2: Why is melt useful
Pandas melt function is useful when data is in form of:
- pivot
- pivot table
- cross table
And we need to convert the multiple columns to rows.
Looking at the data above we might want to find the top 5 most populated pairs - year and country. Using melt()
will help us to get this information much faster.
The reverse operation of melt can be found on: Opposite of Melt in Python and Pandas
3: Pandas melt example
Let's see how to use the melt function. First we will identify the parameters:
id_vars=['Country', 'continent']
value_vars=['1950', '1955']
pd.melt(df, id_vars=['Country', 'continent'], value_vars=['1950', '1955'])
This would result into:
Country | continent | variable | value | |
---|---|---|---|---|
0 | China | Asia | 1950 | 562,580 |
1 | India | Asia | 1950 | 369,881 |
2 | United States | N. America | 1950 | 151,869 |
3 | Indonesia | Asia | 1950 | 82,979 |
4 | Russia | Europe | 1950 | 101,937 |
5 | Brazil | S. America | 1950 | 53,444 |
6 | China | Asia | 1955 | 607,047 |
7 | India | Asia | 1955 | 404,268 |
8 | United States | N. America | 1955 | 165,070 |
9 | Indonesia | Asia | 1955 | 90,255 |
10 | Russia | Europe | 1955 | 111,126 |
11 | Brazil | S. America | 1955 | 61,652 |
So the output has 4 columns:
- 2 identifier columns
- Country
- continent
- 2 non identifier columns
- variable
- value
If we add more value_vars
columns the number of the columns will be the same. Only id_vars
change the number of the output columns.
4: Pandas melt - change names
If we like to change the non-identifier columns we can use 2 parameters:
var_name
value_name
and set the new names for the result columns:
pd.melt(df, id_vars=['Country', 'continent'], value_vars=['1950', '1955'],
var_name ='year', value_name ='value')
5: Pandas melt - parameters
There are several parameters of melt function. Most of them were mentioned in the article.

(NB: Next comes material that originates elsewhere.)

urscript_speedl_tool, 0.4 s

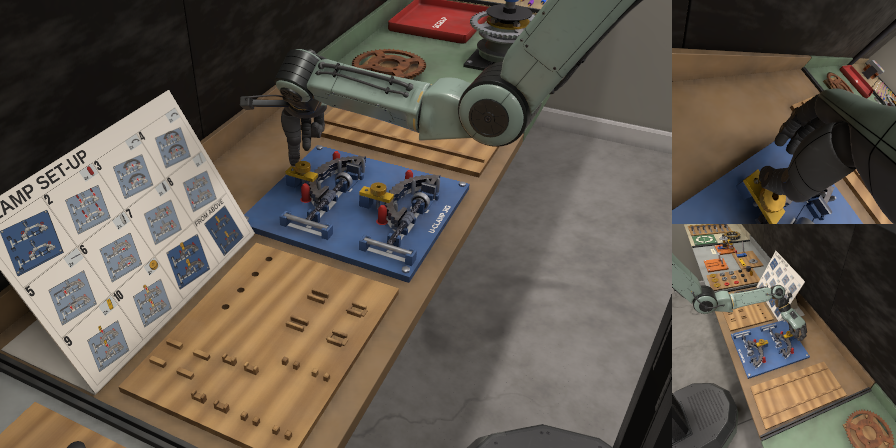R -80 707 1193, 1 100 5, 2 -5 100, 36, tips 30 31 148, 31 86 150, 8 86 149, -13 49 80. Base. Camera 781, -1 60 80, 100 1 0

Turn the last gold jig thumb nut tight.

Two remains to be described:
col_level
- specifies the level to melt (MultiIndex)ignore_index
- ignore the original index
6: Pandas melt - MultiIndex
Melt function can be used for MultiIndex DataFrame.

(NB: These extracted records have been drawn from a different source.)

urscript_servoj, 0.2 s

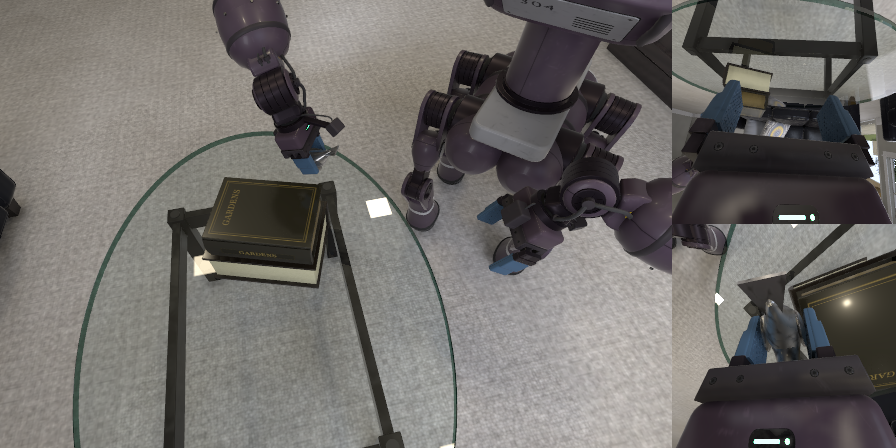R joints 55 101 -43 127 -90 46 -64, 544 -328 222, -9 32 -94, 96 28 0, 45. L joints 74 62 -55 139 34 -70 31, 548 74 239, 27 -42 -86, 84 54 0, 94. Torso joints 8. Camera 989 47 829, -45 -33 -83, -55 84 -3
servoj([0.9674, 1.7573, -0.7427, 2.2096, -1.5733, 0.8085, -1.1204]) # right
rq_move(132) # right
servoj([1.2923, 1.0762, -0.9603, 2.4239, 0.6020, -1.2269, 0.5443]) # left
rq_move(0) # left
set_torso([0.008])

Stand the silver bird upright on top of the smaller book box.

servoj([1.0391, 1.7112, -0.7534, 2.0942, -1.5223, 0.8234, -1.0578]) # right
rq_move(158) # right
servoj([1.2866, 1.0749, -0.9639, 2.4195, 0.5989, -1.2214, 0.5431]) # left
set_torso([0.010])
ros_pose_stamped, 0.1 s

To simulate melt function for MultiIndex we will turn the columns into MultiIndex by:
df = pd.concat({'year': df}, names=['Firstlevel'], axis=1)

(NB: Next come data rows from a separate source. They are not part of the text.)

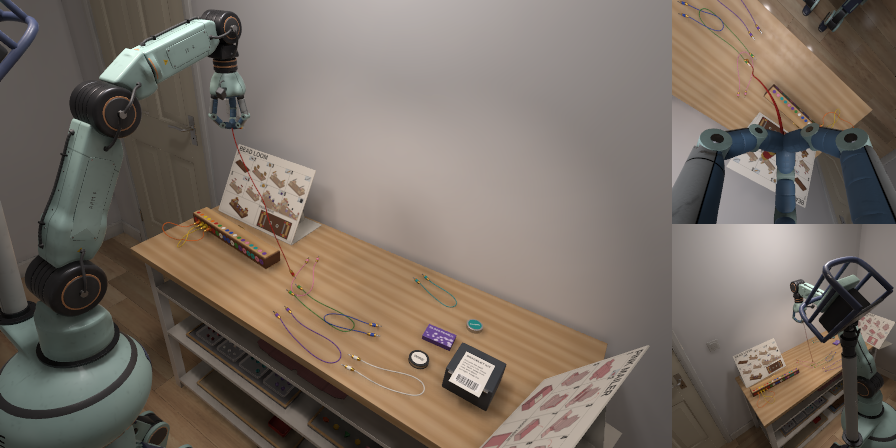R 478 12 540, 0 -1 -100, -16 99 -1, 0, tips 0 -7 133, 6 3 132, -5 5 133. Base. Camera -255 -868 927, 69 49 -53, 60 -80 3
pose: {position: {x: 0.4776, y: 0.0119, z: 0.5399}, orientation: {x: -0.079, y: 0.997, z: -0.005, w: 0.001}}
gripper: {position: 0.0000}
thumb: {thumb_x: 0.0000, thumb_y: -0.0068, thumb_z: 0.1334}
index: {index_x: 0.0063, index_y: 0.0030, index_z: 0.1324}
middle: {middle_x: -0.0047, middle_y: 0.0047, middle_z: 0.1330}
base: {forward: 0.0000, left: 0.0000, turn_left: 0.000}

More about: How to Add a Level to Index in Pandas DataFrame
We can check the columns by:
df.columns
result:
MultiIndex([('year', 'Country'),
('year', '1950'),
('year', '1955'),
('year', '1960'),
('year', '1980'),
('year', 'continent')],
names=['Firstlevel', None])
Melt can be invoked on MultiIndex columns by:
pd.melt(df, id_vars=[('year', 'Country')], value_vars=[('year', '1950'), ('year', '1955')])
The result is:
(year, Country) | Firstlevel | None | value | |
---|---|---|---|---|
0 | China | year | 1950 | 562,580 |
1 | India | year | 1950 | 369,881 |
2 | United States | year | 1950 | 151,869 |
3 | Indonesia | year | 1950 | 82,979 |
4 | Russia | year | 1950 | 101,937 |
5 | Brazil | year | 1950 | 53,444 |
6 | China | year | 1955 | 607,047 |
7 | India | year | 1955 | 404,268 |
8 | United States | year | 1955 | 165,070 |
9 | Indonesia | year | 1955 | 90,255 |
10 | Russia | year | 1955 | 111,126 |
11 | Brazil | year | 1955 | 61,652 |
Conclusion
Pandas melt is a very useful function for reshaping DataFrames. It can multiple columns to rows.
We saw how it works, why it's important and several examples. The function can help "unpivoting" data.